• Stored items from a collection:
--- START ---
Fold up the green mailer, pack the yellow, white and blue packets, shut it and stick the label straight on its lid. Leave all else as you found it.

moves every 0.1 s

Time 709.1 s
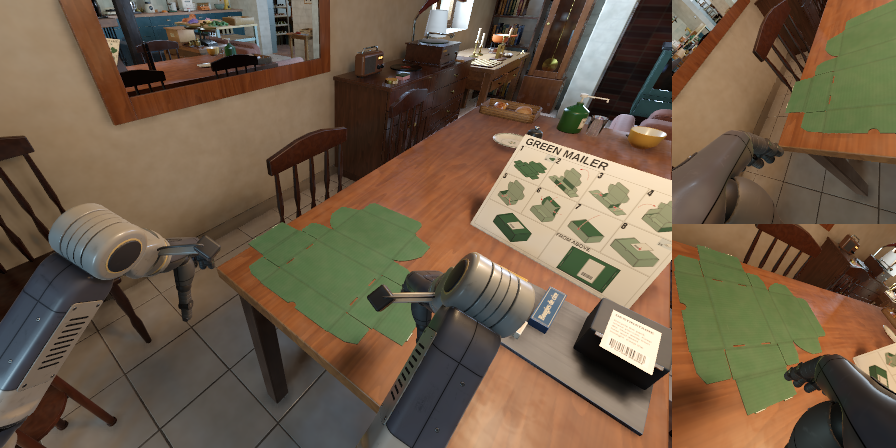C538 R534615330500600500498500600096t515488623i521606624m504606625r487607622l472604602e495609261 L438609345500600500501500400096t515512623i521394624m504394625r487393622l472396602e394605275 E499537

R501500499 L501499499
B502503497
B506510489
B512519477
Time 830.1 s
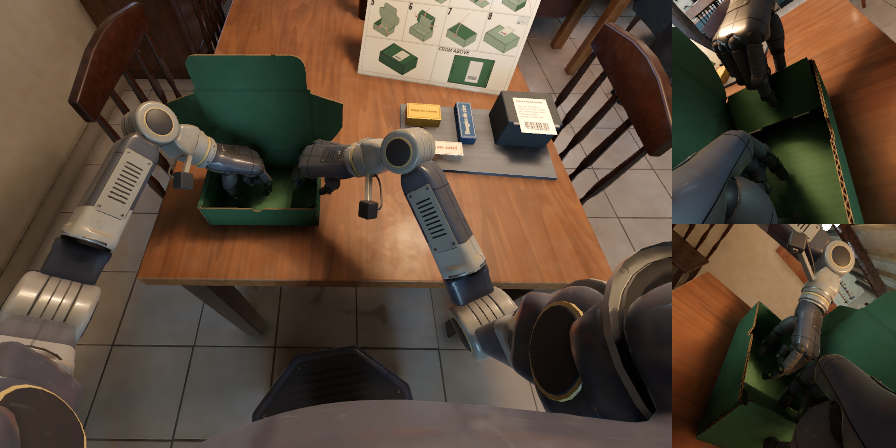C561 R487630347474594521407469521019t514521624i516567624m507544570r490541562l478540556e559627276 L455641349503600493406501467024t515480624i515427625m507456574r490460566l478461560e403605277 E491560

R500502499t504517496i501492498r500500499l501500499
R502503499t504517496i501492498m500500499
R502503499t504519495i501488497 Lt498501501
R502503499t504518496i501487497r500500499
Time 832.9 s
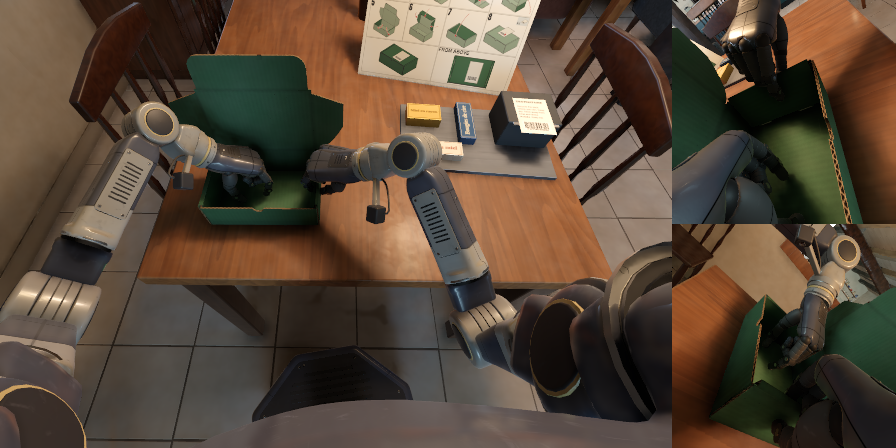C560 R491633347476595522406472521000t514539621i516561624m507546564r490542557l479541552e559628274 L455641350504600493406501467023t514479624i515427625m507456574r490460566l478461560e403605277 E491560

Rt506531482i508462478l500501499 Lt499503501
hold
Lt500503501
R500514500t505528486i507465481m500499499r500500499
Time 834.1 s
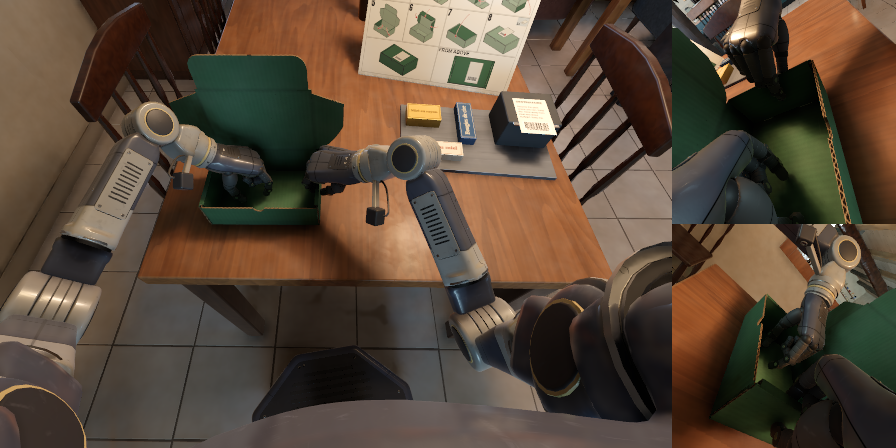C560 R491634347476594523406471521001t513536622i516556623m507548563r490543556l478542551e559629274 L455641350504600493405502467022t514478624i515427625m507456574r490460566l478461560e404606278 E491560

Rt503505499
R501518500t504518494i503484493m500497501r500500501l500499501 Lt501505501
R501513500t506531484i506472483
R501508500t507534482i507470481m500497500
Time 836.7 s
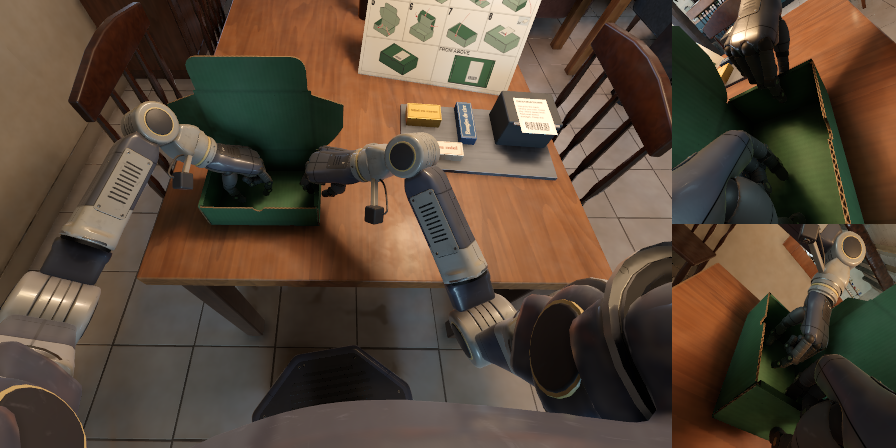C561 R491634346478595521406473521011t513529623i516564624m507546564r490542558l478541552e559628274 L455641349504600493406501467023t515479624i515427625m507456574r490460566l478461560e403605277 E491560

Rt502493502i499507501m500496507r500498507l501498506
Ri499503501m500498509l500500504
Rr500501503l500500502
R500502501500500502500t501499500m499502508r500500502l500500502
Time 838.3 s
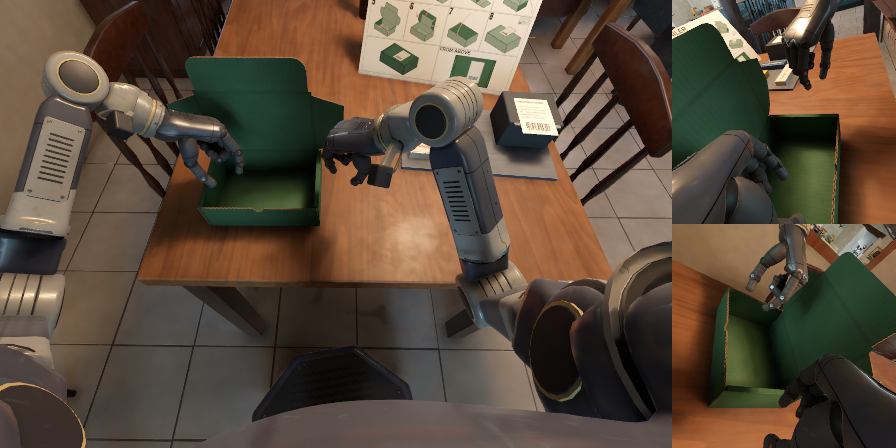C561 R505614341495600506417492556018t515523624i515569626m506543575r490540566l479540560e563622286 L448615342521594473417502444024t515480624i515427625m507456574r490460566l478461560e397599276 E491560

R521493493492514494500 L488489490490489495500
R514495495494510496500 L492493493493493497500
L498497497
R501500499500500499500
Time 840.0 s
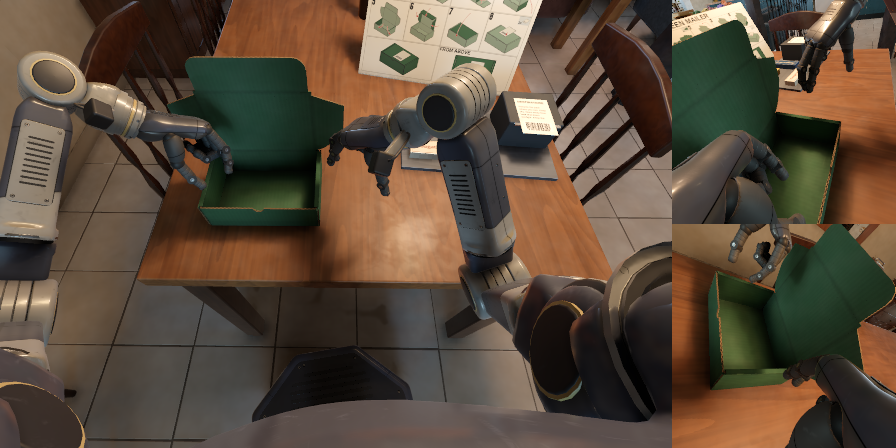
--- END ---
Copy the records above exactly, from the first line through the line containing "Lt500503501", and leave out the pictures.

Fold up the green mailer, pack the yellow, white and blue packets, shut it and stick the label straight on its lid. Leave all else as you found it.

moves every 0.1 s

Time 709.1 s
C538 R534615330500600500498500600096t515488623i521606624m504606625r487607622l472604602e495609261 L438609345500600500501500400096t515512623i521394624m504394625r487393622l472396602e394605275 E499537

R501500499 L501499499
B502503497
B506510489
B512519477
Time 830.1 s
C561 R487630347474594521407469521019t514521624i516567624m507544570r490541562l478540556e559627276 L455641349503600493406501467024t515480624i515427625m507456574r490460566l478461560e403605277 E491560

R500502499t504517496i501492498r500500499l501500499
R502503499t504517496i501492498m500500499
R502503499t504519495i501488497 Lt498501501
R502503499t504518496i501487497r500500499
Time 832.9 s
C560 R491633347476595522406472521000t514539621i516561624m507546564r490542557l479541552e559628274 L455641350504600493406501467023t514479624i515427625m507456574r490460566l478461560e403605277 E491560

Rt506531482i508462478l500501499 Lt499503501
hold
Lt500503501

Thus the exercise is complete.